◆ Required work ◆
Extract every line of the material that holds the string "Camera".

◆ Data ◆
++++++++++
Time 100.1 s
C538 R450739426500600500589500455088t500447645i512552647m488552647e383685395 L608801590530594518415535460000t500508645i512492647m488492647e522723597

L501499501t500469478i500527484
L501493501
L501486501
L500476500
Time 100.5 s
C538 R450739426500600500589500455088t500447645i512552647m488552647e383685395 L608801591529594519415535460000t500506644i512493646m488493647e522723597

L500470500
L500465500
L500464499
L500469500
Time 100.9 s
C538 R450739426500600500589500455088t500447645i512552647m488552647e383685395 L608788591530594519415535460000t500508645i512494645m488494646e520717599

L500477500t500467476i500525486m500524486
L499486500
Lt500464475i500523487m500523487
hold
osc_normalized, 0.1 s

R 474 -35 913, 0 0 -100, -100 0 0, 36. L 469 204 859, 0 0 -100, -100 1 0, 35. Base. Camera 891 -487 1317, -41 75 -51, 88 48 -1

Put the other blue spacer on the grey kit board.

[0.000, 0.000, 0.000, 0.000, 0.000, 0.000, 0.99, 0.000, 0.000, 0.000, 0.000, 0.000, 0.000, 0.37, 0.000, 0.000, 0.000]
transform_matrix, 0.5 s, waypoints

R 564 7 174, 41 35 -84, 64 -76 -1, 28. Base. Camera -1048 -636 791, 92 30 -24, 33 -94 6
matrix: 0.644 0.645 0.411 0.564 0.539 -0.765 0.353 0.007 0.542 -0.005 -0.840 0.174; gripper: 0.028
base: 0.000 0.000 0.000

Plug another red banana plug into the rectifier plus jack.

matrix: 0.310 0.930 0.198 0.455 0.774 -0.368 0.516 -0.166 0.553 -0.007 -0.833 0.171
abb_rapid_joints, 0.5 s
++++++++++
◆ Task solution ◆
R 474 -35 913, 0 0 -100, -100 0 0, 36. L 469 204 859, 0 0 -100, -100 1 0, 35. Base. Camera 891 -487 1317, -41 75 -51, 88 48 -1
R 564 7 174, 41 35 -84, 64 -76 -1, 28. Base. Camera -1048 -636 791, 92 30 -24, 33 -94 6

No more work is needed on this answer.